Tobias Wolff August 2007
In the Garden of the North American Martyrs
When she was young, Mary saw a brilliant and original man lose his job because he had expressed ideas that were offensive to the trustees of the college where they both taught. She shared his views but did not sign the protest petition. She was, after all, on trial herself-as a teacher, as a woman, as an interpreter of history.
Mary watched herself. Before giving a lecture she wrote it out in full, using the arguments and often the words of other, approved writers so she would not by chance say something scandalous. Her own thoughts she kept to herself, and the words for them grew faint as time went on; without quite disappearing they shrank to remote, nervous points, like birds flying away.
When the department turned into a hive of cliques, Mary went about her business and pretended not to know that people hated one another. To avoid seeming bland she let herself become eccentric in harmless ways. She took up bowling, which she learned to love, and founded the Brandon College chapter of a society dedicated to restoring the good name of Richard III. She memorized comedy routines from records and jokes from books; people groaned when she rattled them off, but she didn't let that stop her, and after a time the groans became the point of the jokes. They were a kind of tribute to Mary's willingness to expose herself.
In fact no one at the college was safer than Mary, for she was making herself into something institutional, like a custom or a mascot-part of the college's idea of itself.
Now and then she wondered whether she had been too careful. The things she said and wrote seemed flat to her, pulpy, as though someone else had squeezed the juice out of them. And once, while talking with a senior professor, Mary saw herself reflected in a window: she was leaning toward him and had her head turned so that her ear was right in front of his moving mouth. The sight disgusted her. Years later, when she had to get a hearing aid, Mary suspected that her deafness was a result of always trying to catch everything anyone said.

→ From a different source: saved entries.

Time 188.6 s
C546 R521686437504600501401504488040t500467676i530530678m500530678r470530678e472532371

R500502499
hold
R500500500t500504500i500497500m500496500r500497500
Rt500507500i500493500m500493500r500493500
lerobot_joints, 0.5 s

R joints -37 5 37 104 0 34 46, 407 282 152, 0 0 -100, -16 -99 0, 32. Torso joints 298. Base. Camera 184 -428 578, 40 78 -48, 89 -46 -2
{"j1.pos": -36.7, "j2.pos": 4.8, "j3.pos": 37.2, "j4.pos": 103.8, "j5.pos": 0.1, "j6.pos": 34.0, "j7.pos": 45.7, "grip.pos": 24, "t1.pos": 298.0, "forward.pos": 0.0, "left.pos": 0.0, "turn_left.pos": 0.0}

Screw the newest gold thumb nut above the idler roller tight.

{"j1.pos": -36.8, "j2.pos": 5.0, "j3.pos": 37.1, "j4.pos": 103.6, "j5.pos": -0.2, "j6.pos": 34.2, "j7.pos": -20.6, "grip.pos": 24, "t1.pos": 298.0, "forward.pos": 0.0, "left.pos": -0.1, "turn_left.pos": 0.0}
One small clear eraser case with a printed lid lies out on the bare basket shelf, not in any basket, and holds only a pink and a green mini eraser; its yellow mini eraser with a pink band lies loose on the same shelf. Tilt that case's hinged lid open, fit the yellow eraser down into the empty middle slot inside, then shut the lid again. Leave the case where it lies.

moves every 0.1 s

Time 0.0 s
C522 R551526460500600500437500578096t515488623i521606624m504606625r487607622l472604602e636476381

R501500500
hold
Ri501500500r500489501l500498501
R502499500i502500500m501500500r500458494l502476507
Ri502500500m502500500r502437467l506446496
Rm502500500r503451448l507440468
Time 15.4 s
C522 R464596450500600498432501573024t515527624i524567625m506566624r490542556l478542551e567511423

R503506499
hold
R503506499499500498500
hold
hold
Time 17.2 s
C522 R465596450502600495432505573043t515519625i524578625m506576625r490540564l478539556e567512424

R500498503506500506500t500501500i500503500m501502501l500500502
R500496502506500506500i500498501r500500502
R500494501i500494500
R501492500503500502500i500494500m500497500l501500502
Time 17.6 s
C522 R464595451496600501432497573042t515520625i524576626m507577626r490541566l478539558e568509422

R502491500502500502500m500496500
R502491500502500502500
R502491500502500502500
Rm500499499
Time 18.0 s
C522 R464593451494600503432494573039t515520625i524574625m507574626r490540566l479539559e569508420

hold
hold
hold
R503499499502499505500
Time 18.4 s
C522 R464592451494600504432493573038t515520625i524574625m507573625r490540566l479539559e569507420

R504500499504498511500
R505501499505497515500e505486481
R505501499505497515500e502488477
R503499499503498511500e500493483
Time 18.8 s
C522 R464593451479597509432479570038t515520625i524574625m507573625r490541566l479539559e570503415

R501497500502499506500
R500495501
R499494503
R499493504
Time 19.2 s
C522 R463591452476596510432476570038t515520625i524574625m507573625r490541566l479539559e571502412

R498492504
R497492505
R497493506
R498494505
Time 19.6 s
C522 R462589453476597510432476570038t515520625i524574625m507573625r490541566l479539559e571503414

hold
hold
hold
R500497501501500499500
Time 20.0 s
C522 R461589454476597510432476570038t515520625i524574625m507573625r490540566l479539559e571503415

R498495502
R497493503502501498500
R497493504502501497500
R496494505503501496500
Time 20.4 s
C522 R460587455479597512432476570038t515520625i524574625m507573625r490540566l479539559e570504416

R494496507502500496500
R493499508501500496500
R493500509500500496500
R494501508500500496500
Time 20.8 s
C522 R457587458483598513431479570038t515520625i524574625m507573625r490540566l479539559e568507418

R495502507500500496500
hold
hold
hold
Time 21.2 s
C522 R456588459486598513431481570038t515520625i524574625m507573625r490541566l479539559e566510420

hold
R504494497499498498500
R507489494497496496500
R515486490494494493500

In the second half of Mary's fifteenth year at Brandon the president called a meeting of all faculty and students to announce that the college was bankrupt and would not open its gates again. He was every bit as much surprised as they were; the report from the trustees had reached his desk only that morning. It seemed that Brandon's financial manager had speculated in some kind of futures and lost everything. The president wanted to deliver the news in person before it reached the papers. He wept openly and so did the students and teachers, with only a few exceptions-some cynical upper-classmen who claimed to despise the education they'd received.
Mary could not rid her mind of the word "speculate." It meant "to guess," in terms of money "to gamble." How could a man gamble a college? Why would he want to do that, and how could it be that no one stopped him? It seemed to belong to another time; Maty thought of a drunken plantation owner gaming away his slaves.
She applied for jobs and got an offer from a new experimental college in Oregon. It was her only offer, so she took it. The college was in one building. Bells rang all the time, lockers lined the hallways, and at every corner stood a buzzing water fountain. The student newspaper came out twice a month on mimeograph paper that felt wet. The library, which was next to the band room, had no librarian and few books. "We are a work in progress," the provost was fond of saying, cheerfully.
The countryside was beautiful, though, and Mary might have enjoyed it if the rain hadn't caused her so much trouble. There was something wrong with her lungs that the doctors could neither agree upon nor cure; whatever it was, the dampness made it worse. On rainy days, condensation formed in Mary's hearing aid and shorted it out. She began to dread talking with people, never knowing when she'd have to take out her control box and slap it against her leg.
It rained nearly every day. When it wasn't raining it was getting ready to rain, or clearing. The ground glinted under the grass, and the light had a yellow undertone that flared up during storms.
There was water in Mary's basement. Her walls sweated, and she found toadstools growing behind the refrigerator. She felt as though she were rusting out, like one of those old cars people thereabouts kept in their front yards, propped up on pieces of wood. Mary knew that everyone was dying, but it did seem to her that she was dying faster than most.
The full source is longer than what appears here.